4. Alternative causes break causality
The Achilles“ heel of the claim was the economic analysis. The EU showed that prices fell after the cartel. However, the defense showed that during the same period elevators were modernized and technology became more efficient. Because the EU could not rule out that the price drop was due to these external factors, causation to the cartel was not ”certain.".
What this specifically means
The impact of this ruling for various actors in commerce is significant:
- For aggrieved companies: You cannot blindly trust that a fine decision by the European Commission will result in damages. You must be prepared to invest in robust economic analyses that show that price differences are due solely to the cartel, and not to market trends, inflation or technological innovation. General statistics (such as “93% of cartels lead to price increases”) will be rejected by the courts.
- For defendants: This ruling provides strong ammunition for the defense. Even if the fault is established, the damages claim can be fended off by offering alternative explanations for price settlements (e.g., increased commodity prices, indexing, or, on the contrary, efficiency gains after the infringement period).
- For contract practice: The importance of file keeping is crucial. Keep not only contracts, but also records of negotiations and market surveys from the period of contracting. This can be essential later to prove whether there was fair market operation.
FAQ: Frequently Asked Questions
Is a fine from the European Commission sufficient evidence to claim damages?

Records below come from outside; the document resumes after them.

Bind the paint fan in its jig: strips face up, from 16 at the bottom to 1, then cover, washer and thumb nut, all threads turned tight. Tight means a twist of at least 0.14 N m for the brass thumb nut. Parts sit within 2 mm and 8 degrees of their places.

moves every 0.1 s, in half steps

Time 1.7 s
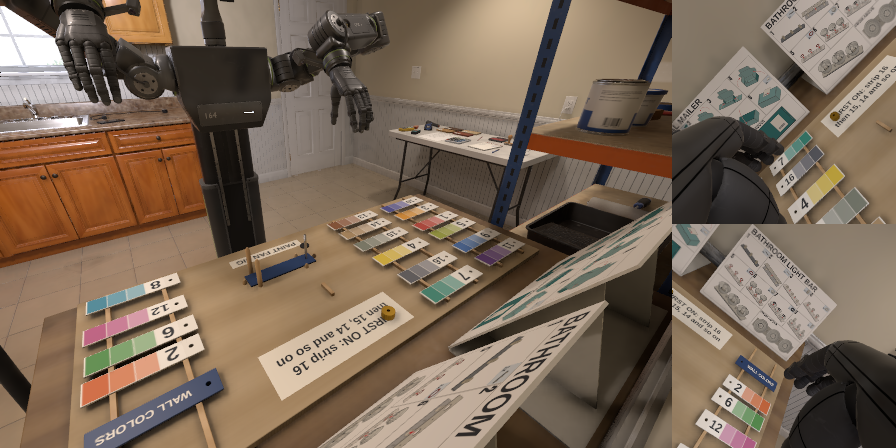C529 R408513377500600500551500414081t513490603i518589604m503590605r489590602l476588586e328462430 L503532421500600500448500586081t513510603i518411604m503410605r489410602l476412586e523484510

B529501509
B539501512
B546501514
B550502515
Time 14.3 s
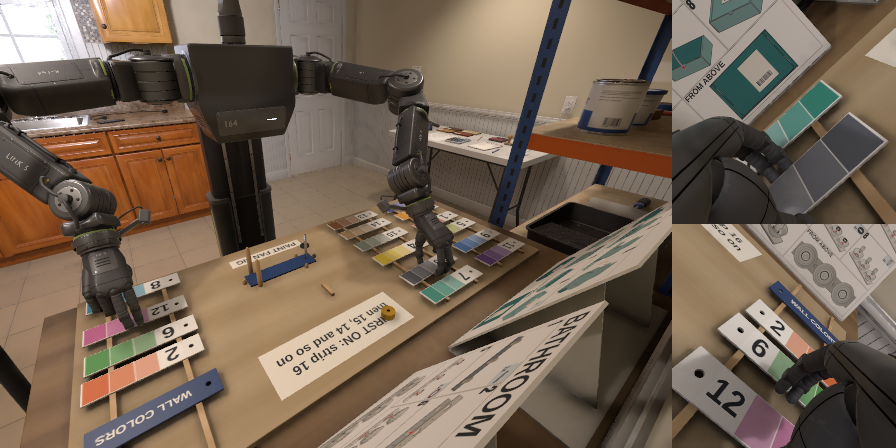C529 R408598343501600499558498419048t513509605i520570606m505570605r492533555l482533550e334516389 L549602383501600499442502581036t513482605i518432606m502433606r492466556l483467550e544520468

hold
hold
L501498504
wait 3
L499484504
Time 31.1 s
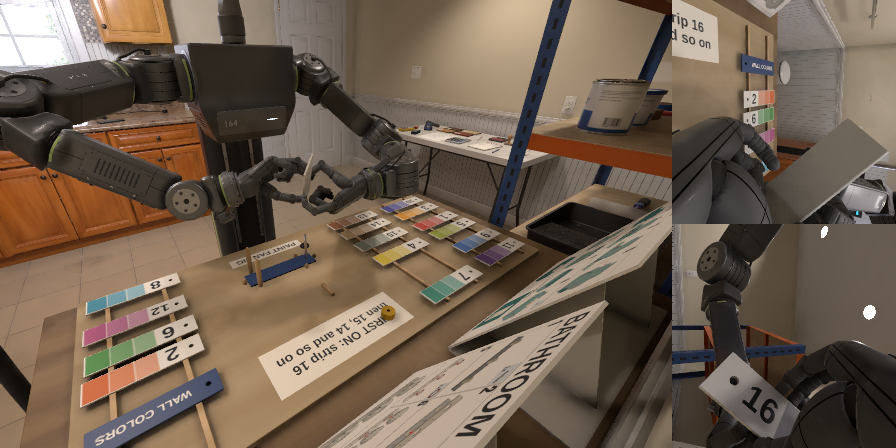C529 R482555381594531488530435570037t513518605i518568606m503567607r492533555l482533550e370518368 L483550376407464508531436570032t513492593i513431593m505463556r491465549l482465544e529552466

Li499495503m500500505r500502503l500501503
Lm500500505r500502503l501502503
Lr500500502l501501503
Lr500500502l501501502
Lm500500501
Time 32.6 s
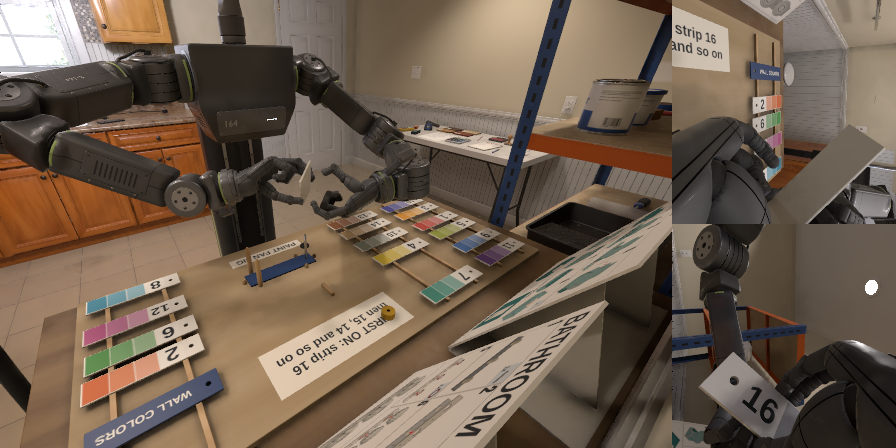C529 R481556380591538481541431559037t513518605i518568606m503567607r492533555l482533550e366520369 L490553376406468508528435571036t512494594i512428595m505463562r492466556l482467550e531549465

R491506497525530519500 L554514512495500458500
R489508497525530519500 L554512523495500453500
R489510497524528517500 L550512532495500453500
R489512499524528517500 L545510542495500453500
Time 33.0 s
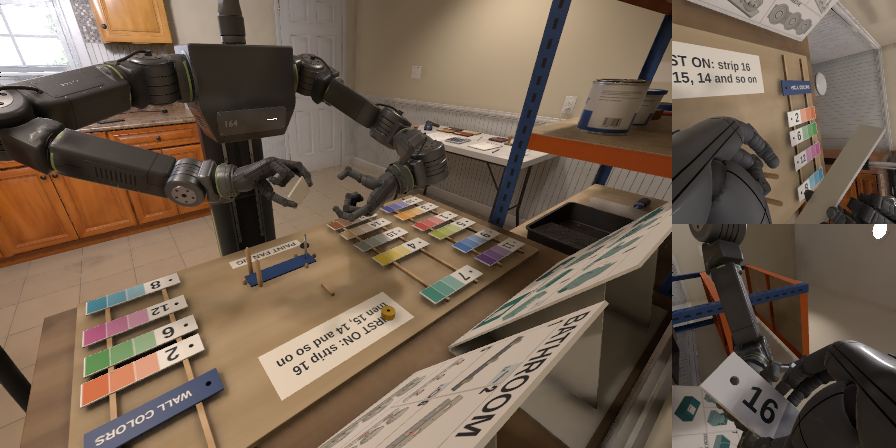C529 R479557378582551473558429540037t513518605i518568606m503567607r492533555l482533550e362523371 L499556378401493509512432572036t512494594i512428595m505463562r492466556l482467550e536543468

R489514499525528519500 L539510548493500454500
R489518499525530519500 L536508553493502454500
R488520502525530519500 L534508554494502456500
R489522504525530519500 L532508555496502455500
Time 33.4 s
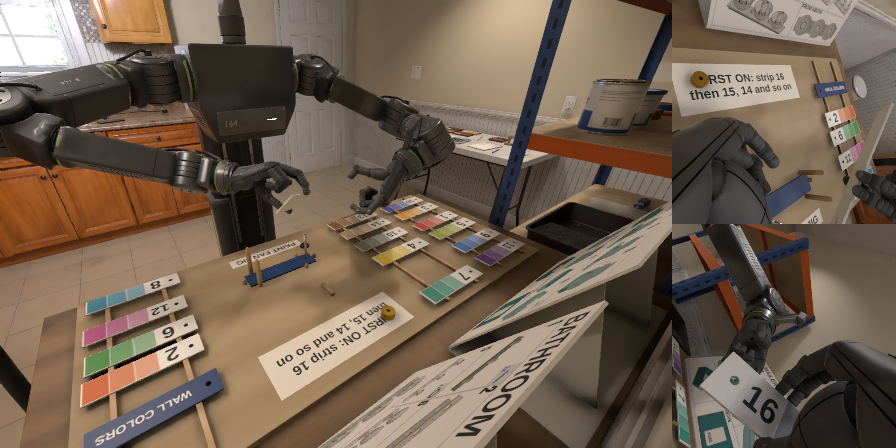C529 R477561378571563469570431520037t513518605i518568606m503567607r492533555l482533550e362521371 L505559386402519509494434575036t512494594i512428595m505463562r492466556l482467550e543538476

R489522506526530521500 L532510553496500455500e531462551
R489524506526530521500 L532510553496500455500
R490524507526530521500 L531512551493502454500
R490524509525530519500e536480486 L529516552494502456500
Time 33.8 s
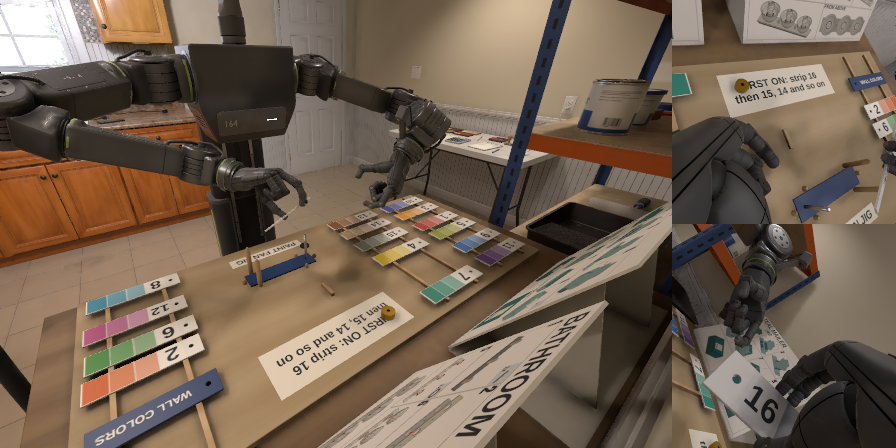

No. The fine only proves the “fault” of the offender. As the victim, you still have to prove that you suffered financial harm as a result of that wrongdoing (the damage) and that that harm resulted directly from the breach (causation).
Does the new law of evidence make it easier to prove damages?
In theory, Book 8 of the Civil Code provides options such as proof by probability, but case law applies this very strictly. If you have the contracts and information yourself, courts will rarely allow you to lighten or reverse the burden of proof.
Can I seek damages if prices fell after the cartel?
This is an indication, but not proof. You must be able to rule out the possibility that other factors (such as technology, commodity prices or efficiency gains) caused the price drop. A thorough economic analysis is often necessary.
Conclusion
The ruling by the Brussels Court of Appeal sets the bar high for victims of competition infringements. In Belgium, the legal truth (the existence of a cartel) does not automatically lead to an economic truth (damages for the individual customer). A thorough, factual and economic substantiation of the damage claim is essential to success.